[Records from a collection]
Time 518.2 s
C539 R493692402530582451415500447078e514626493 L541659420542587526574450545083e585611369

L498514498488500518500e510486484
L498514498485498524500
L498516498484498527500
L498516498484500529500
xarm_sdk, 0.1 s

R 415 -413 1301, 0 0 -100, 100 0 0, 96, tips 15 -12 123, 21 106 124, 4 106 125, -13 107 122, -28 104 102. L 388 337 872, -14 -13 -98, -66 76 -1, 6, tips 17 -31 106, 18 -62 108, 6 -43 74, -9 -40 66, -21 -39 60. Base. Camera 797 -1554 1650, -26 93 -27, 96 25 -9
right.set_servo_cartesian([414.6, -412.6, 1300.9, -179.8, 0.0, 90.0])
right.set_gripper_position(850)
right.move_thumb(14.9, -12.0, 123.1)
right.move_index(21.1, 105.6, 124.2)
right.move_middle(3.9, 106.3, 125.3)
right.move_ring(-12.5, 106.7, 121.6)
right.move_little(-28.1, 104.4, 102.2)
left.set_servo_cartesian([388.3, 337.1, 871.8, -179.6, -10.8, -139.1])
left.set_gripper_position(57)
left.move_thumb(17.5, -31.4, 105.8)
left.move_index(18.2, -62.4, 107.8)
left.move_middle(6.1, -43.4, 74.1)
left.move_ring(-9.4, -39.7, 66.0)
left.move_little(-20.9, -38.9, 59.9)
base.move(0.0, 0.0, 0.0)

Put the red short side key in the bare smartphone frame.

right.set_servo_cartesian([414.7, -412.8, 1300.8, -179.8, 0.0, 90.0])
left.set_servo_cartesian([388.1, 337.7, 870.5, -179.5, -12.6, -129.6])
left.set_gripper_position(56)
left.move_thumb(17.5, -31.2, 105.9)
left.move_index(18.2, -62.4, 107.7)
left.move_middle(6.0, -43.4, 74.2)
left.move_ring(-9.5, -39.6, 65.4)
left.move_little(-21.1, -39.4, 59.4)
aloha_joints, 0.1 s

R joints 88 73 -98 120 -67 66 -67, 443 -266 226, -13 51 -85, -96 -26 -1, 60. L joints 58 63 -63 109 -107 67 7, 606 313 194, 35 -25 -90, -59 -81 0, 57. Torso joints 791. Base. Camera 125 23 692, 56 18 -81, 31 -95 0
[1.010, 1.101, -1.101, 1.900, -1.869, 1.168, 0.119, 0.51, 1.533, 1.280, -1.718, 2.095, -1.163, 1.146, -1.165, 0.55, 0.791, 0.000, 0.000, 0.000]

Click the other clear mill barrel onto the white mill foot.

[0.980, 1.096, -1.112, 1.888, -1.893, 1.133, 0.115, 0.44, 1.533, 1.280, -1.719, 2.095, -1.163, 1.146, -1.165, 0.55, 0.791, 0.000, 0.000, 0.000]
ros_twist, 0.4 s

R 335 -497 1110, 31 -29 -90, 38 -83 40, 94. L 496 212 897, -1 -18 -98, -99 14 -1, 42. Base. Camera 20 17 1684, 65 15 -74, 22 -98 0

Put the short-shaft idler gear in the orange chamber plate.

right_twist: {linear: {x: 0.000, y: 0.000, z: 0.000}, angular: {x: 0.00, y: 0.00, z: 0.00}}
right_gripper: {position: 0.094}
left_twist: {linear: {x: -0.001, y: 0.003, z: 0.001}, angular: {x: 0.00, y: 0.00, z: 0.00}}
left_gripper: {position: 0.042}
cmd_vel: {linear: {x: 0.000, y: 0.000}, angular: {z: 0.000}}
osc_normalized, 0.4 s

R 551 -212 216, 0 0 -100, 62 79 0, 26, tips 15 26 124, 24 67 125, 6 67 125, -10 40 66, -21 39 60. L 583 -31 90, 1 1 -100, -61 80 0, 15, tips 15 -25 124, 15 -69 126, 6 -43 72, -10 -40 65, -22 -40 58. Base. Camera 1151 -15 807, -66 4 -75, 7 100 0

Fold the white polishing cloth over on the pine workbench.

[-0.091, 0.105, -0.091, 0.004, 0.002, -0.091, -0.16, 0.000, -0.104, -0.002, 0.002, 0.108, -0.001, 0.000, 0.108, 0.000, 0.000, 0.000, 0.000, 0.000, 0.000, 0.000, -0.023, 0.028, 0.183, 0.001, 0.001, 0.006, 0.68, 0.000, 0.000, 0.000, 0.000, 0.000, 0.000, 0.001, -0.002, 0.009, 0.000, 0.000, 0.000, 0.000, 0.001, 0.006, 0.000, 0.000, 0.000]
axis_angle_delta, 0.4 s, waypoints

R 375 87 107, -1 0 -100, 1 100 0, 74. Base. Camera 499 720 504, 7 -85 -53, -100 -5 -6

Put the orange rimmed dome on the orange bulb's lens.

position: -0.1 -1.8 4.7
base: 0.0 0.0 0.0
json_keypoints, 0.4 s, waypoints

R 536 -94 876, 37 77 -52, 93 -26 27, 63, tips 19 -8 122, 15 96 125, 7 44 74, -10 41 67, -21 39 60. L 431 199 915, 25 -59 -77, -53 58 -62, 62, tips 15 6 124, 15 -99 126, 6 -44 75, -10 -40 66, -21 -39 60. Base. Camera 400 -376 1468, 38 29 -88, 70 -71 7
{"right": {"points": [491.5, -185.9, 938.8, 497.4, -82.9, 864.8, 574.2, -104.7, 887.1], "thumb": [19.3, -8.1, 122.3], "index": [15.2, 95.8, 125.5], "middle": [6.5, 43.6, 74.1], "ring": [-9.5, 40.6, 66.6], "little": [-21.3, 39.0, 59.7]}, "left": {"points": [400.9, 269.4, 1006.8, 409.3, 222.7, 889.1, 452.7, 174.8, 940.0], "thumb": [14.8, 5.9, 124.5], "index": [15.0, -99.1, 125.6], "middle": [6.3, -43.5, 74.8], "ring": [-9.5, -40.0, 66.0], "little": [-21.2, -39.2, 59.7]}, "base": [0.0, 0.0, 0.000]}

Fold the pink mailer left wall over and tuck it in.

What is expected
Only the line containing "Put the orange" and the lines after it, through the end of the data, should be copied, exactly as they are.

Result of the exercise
Put the orange rimmed dome on the orange bulb's lens.

position: -0.1 -1.8 4.7
base: 0.0 0.0 0.0
json_keypoints, 0.4 s, waypoints

R 536 -94 876, 37 77 -52, 93 -26 27, 63, tips 19 -8 122, 15 96 125, 7 44 74, -10 41 67, -21 39 60. L 431 199 915, 25 -59 -77, -53 58 -62, 62, tips 15 6 124, 15 -99 126, 6 -44 75, -10 -40 66, -21 -39 60. Base. Camera 400 -376 1468, 38 29 -88, 70 -71 7
{"right": {"points": [491.5, -185.9, 938.8, 497.4, -82.9, 864.8, 574.2, -104.7, 887.1], "thumb": [19.3, -8.1, 122.3], "index": [15.2, 95.8, 125.5], "middle": [6.5, 43.6, 74.1], "ring": [-9.5, 40.6, 66.6], "little": [-21.3, 39.0, 59.7]}, "left": {"points": [400.9, 269.4, 1006.8, 409.3, 222.7, 889.1, 452.7, 174.8, 940.0], "thumb": [14.8, 5.9, 124.5], "index": [15.0, -99.1, 125.6], "middle": [6.3, -43.5, 74.8], "ring": [-9.5, -40.0, 66.0], "little": [-21.2, -39.2, 59.7]}, "base": [0.0, 0.0, 0.000]}

Fold the pink mailer left wall over and tuck it in.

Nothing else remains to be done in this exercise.